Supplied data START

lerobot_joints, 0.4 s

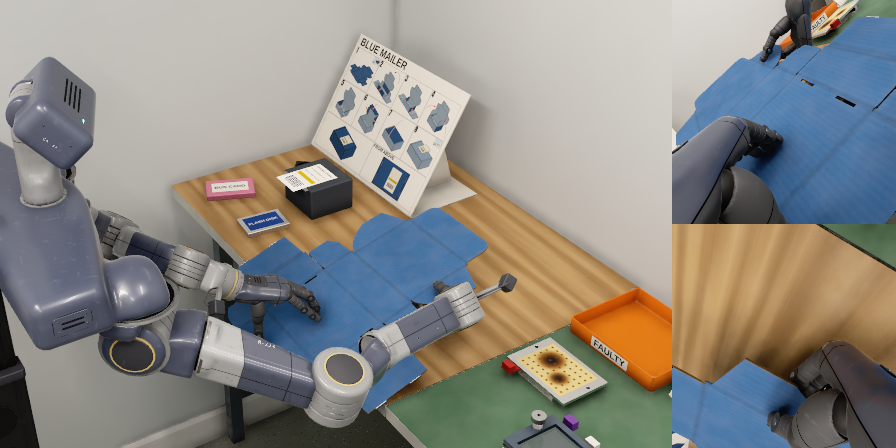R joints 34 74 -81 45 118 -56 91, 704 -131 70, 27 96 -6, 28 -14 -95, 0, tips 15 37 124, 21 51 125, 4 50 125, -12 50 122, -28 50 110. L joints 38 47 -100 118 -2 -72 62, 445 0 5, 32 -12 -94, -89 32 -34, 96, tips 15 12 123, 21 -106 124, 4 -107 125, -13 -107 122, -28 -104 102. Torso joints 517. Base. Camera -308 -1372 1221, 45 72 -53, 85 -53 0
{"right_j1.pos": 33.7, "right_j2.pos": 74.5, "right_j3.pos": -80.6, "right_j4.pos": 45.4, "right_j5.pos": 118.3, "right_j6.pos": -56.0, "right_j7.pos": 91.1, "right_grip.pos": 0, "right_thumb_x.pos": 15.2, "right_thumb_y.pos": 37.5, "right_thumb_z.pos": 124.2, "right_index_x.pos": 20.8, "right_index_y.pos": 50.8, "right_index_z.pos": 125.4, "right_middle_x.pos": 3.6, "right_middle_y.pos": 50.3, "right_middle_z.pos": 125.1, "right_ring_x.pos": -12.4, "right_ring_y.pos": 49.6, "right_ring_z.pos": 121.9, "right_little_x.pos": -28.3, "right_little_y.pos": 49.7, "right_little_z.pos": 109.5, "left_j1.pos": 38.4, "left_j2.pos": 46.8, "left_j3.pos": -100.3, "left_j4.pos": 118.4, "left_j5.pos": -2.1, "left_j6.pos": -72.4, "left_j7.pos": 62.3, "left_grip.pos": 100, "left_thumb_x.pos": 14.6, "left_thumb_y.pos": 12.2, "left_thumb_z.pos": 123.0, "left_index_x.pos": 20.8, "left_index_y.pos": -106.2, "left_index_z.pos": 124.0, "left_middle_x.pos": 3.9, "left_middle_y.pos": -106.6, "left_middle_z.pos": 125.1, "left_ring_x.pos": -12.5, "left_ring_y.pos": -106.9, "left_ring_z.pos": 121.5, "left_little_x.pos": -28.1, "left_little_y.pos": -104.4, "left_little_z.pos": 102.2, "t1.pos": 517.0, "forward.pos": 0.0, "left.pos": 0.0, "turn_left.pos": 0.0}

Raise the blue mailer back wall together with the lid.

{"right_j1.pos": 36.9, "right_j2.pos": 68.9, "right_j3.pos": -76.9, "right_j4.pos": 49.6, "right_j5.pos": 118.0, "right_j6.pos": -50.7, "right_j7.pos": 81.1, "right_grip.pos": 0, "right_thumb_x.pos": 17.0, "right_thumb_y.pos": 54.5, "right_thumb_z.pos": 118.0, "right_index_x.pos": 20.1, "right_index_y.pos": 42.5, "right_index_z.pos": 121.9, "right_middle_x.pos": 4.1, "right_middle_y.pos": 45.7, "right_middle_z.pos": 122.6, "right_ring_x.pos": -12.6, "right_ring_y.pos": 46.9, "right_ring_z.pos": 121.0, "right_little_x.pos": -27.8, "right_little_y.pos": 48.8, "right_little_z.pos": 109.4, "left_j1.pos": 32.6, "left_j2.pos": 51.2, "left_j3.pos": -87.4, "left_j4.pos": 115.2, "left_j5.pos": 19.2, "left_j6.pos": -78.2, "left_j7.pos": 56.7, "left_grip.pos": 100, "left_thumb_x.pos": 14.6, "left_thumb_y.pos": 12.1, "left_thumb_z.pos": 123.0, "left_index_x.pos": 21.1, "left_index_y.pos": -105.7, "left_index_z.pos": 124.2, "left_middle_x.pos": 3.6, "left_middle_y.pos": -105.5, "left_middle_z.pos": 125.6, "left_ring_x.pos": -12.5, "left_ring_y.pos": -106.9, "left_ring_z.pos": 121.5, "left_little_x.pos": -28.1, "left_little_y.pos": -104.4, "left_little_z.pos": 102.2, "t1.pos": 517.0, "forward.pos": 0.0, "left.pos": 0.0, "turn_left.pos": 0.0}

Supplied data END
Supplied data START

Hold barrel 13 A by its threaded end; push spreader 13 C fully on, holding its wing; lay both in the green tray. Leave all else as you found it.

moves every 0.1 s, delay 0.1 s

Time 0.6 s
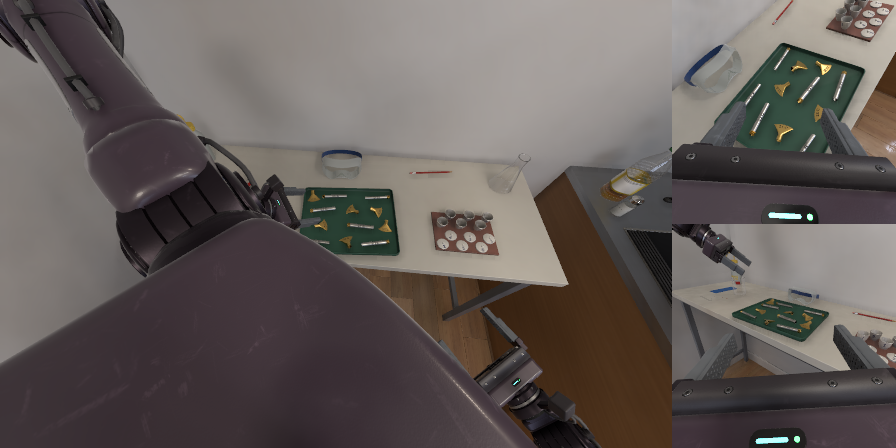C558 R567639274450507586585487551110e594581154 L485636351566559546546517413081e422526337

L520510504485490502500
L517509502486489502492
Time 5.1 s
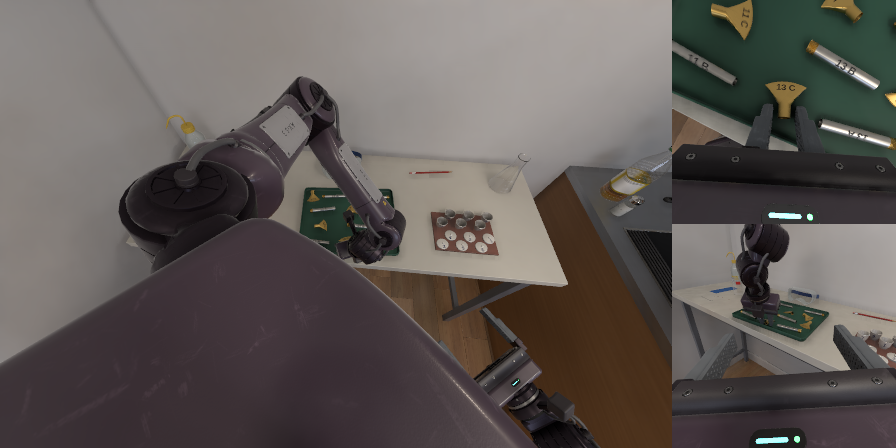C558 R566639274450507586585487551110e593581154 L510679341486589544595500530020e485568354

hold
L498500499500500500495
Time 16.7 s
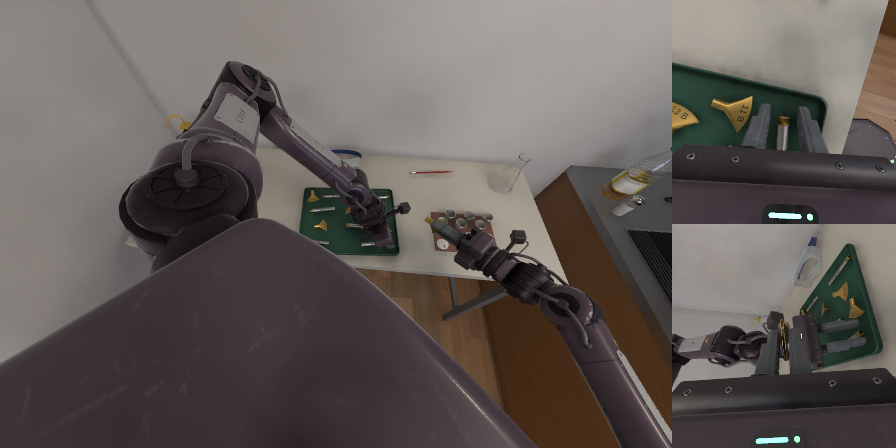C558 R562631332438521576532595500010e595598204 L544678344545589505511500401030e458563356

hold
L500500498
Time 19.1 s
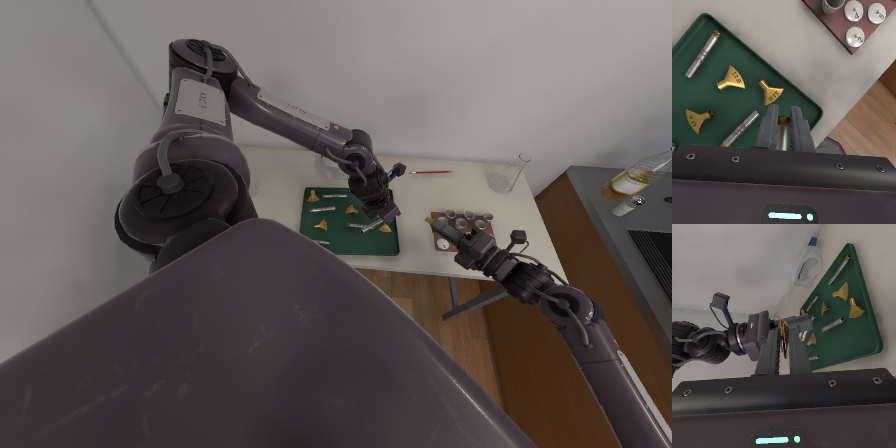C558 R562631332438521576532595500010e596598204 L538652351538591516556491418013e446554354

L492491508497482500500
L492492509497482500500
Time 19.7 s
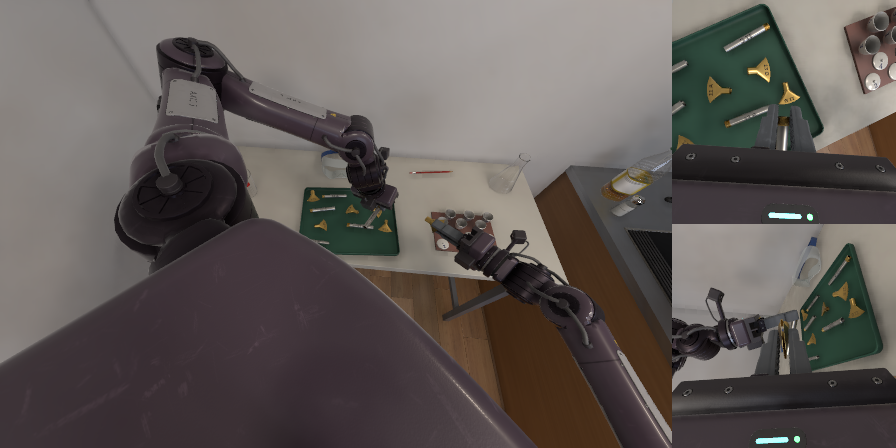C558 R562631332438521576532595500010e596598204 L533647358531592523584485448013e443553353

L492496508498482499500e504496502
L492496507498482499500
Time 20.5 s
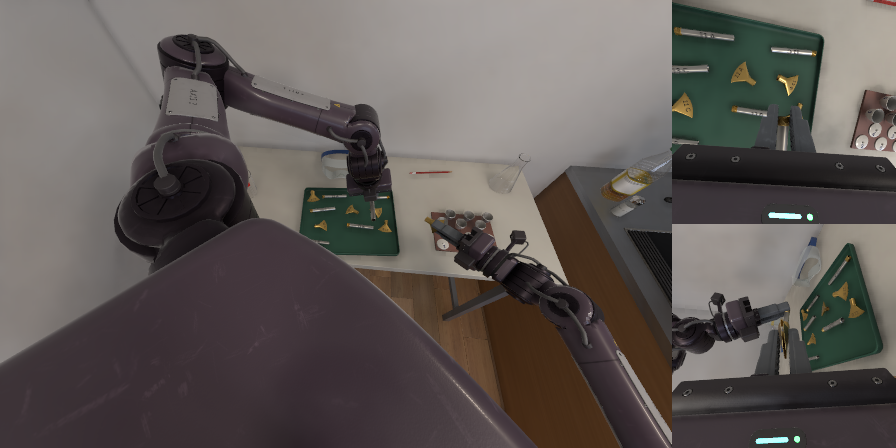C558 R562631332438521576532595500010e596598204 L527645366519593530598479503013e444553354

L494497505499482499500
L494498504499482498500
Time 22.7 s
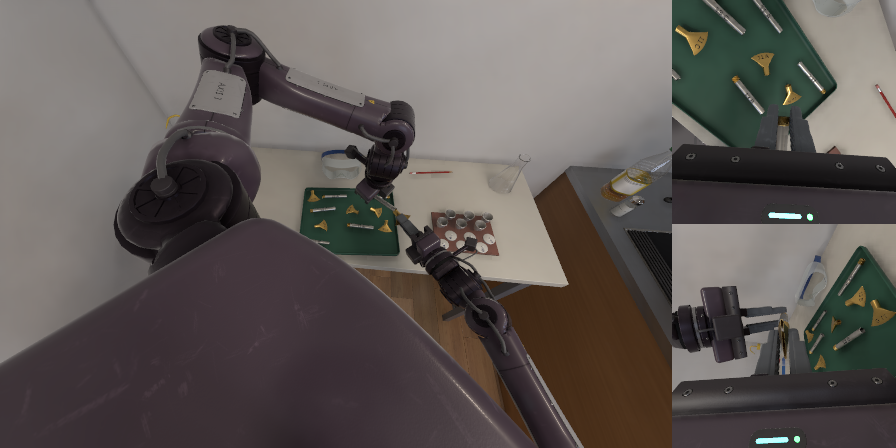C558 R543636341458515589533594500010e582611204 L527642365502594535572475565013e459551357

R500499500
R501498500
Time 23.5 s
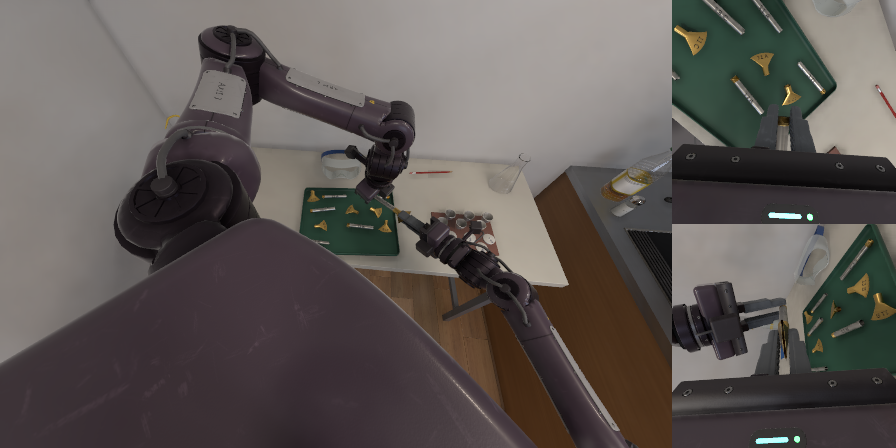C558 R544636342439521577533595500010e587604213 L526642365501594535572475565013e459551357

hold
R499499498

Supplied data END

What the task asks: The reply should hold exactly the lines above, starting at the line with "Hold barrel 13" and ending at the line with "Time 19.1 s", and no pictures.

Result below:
Hold barrel 13 A by its threaded end; push spreader 13 C fully on, holding its wing; lay both in the green tray. Leave all else as you found it.

moves every 0.1 s, delay 0.1 s

Time 0.6 s
C558 R567639274450507586585487551110e594581154 L485636351566559546546517413081e422526337

L520510504485490502500
L517509502486489502492
Time 5.1 s
C558 R566639274450507586585487551110e593581154 L510679341486589544595500530020e485568354

hold
L498500499500500500495
Time 16.7 s
C558 R562631332438521576532595500010e595598204 L544678344545589505511500401030e458563356

hold
L500500498
Time 19.1 s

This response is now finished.